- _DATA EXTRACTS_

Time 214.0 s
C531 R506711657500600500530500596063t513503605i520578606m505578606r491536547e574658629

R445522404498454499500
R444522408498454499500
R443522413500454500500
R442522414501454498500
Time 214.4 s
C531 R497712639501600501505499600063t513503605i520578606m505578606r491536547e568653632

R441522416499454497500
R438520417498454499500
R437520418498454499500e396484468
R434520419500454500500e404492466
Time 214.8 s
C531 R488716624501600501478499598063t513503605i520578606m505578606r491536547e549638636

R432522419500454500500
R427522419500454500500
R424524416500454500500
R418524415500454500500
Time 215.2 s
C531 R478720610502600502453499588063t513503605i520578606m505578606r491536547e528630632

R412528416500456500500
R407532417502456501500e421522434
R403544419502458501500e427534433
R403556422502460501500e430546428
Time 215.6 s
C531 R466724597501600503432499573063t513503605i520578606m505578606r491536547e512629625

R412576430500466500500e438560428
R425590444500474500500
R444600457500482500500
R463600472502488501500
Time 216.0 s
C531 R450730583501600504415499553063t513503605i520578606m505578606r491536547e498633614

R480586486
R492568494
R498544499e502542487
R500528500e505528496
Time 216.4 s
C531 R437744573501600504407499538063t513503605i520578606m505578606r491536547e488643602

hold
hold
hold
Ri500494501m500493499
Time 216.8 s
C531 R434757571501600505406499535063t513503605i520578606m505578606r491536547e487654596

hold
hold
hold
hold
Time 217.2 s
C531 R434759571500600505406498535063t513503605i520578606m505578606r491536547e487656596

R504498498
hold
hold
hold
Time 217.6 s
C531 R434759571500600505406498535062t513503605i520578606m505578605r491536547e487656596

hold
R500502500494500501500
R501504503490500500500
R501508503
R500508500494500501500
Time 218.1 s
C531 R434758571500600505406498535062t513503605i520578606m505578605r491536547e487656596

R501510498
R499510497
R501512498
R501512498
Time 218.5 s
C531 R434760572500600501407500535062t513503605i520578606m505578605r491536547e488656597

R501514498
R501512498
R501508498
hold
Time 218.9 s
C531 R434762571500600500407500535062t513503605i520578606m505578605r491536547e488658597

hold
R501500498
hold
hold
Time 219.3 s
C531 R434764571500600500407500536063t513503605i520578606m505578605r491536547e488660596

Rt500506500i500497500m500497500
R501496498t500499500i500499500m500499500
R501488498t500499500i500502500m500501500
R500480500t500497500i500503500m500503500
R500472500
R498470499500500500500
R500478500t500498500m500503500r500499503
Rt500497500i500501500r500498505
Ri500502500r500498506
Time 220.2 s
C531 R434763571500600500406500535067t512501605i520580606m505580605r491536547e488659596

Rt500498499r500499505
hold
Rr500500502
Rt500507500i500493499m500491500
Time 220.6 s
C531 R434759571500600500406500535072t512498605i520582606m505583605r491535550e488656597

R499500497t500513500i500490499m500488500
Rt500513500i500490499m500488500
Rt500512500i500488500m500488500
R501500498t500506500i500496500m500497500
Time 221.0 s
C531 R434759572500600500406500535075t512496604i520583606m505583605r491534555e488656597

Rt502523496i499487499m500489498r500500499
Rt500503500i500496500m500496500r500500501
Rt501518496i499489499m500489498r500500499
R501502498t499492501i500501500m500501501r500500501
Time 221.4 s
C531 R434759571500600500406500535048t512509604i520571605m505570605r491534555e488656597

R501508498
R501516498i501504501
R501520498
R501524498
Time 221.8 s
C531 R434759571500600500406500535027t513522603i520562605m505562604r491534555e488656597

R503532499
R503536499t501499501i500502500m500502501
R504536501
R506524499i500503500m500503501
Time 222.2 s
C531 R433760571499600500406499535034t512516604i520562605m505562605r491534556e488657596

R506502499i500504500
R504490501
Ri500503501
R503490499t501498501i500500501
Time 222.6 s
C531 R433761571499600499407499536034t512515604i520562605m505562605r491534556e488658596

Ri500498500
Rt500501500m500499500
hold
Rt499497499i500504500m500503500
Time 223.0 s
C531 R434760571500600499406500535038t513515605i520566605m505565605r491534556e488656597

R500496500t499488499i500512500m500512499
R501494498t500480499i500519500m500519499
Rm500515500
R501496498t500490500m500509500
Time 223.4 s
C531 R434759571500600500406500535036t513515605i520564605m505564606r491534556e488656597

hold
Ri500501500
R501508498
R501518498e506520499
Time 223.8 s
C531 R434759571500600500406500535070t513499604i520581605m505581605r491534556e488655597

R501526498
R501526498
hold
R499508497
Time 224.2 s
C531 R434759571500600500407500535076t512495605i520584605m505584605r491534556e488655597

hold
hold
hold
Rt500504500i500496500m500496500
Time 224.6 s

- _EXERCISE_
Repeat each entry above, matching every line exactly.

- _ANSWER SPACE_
Time 214.0 s
C531 R506711657500600500530500596063t513503605i520578606m505578606r491536547e574658629

R445522404498454499500
R444522408498454499500
R443522413500454500500
R442522414501454498500
Time 214.4 s
C531 R497712639501600501505499600063t513503605i520578606m505578606r491536547e568653632

R441522416499454497500
R438520417498454499500
R437520418498454499500e396484468
R434520419500454500500e404492466
Time 214.8 s
C531 R488716624501600501478499598063t513503605i520578606m505578606r491536547e549638636

R432522419500454500500
R427522419500454500500
R424524416500454500500
R418524415500454500500
Time 215.2 s
C531 R478720610502600502453499588063t513503605i520578606m505578606r491536547e528630632

R412528416500456500500
R407532417502456501500e421522434
R403544419502458501500e427534433
R403556422502460501500e430546428
Time 215.6 s
C531 R466724597501600503432499573063t513503605i520578606m505578606r491536547e512629625

R412576430500466500500e438560428
R425590444500474500500
R444600457500482500500
R463600472502488501500
Time 216.0 s
C531 R450730583501600504415499553063t513503605i520578606m505578606r491536547e498633614

R480586486
R492568494
R498544499e502542487
R500528500e505528496
Time 216.4 s
C531 R437744573501600504407499538063t513503605i520578606m505578606r491536547e488643602

hold
hold
hold
Ri500494501m500493499
Time 216.8 s
C531 R434757571501600505406499535063t513503605i520578606m505578606r491536547e487654596

hold
hold
hold
hold
Time 217.2 s
C531 R434759571500600505406498535063t513503605i520578606m505578606r491536547e487656596

R504498498
hold
hold
hold
Time 217.6 s
C531 R434759571500600505406498535062t513503605i520578606m505578605r491536547e487656596

hold
R500502500494500501500
R501504503490500500500
R501508503
R500508500494500501500
Time 218.1 s
C531 R434758571500600505406498535062t513503605i520578606m505578605r491536547e487656596

R501510498
R499510497
R501512498
R501512498
Time 218.5 s
C531 R434760572500600501407500535062t513503605i520578606m505578605r491536547e488656597

R501514498
R501512498
R501508498
hold
Time 218.9 s
C531 R434762571500600500407500535062t513503605i520578606m505578605r491536547e488658597

hold
R501500498
hold
hold
Time 219.3 s
C531 R434764571500600500407500536063t513503605i520578606m505578605r491536547e488660596

Rt500506500i500497500m500497500
R501496498t500499500i500499500m500499500
R501488498t500499500i500502500m500501500
R500480500t500497500i500503500m500503500
R500472500
R498470499500500500500
R500478500t500498500m500503500r500499503
Rt500497500i500501500r500498505
Ri500502500r500498506
Time 220.2 s
C531 R434763571500600500406500535067t512501605i520580606m505580605r491536547e488659596

Rt500498499r500499505
hold
Rr500500502
Rt500507500i500493499m500491500
Time 220.6 s
C531 R434759571500600500406500535072t512498605i520582606m505583605r491535550e488656597

R499500497t500513500i500490499m500488500
Rt500513500i500490499m500488500
Rt500512500i500488500m500488500
R501500498t500506500i500496500m500497500
Time 221.0 s
C531 R434759572500600500406500535075t512496604i520583606m505583605r491534555e488656597

Rt502523496i499487499m500489498r500500499
Rt500503500i500496500m500496500r500500501
Rt501518496i499489499m500489498r500500499
R501502498t499492501i500501500m500501501r500500501
Time 221.4 s
C531 R434759571500600500406500535048t512509604i520571605m505570605r491534555e488656597

R501508498
R501516498i501504501
R501520498
R501524498
Time 221.8 s
C531 R434759571500600500406500535027t513522603i520562605m505562604r491534555e488656597

R503532499
R503536499t501499501i500502500m500502501
R504536501
R506524499i500503500m500503501
Time 222.2 s
C531 R433760571499600500406499535034t512516604i520562605m505562605r491534556e488657596

R506502499i500504500
R504490501
Ri500503501
R503490499t501498501i500500501
Time 222.6 s
C531 R433761571499600499407499536034t512515604i520562605m505562605r491534556e488658596

Ri500498500
Rt500501500m500499500
hold
Rt499497499i500504500m500503500
Time 223.0 s
C531 R434760571500600499406500535038t513515605i520566605m505565605r491534556e488656597

R500496500t499488499i500512500m500512499
R501494498t500480499i500519500m500519499
Rm500515500
R501496498t500490500m500509500
Time 223.4 s
C531 R434759571500600500406500535036t513515605i520564605m505564606r491534556e488656597

hold
Ri500501500
R501508498
R501518498e506520499
Time 223.8 s
C531 R434759571500600500406500535070t513499604i520581605m505581605r491534556e488655597

R501526498
R501526498
hold
R499508497
Time 224.2 s
C531 R434759571500600500407500535076t512495605i520584605m505584605r491534556e488655597

hold
hold
hold
Rt500504500i500496500m500496500
Time 224.6 s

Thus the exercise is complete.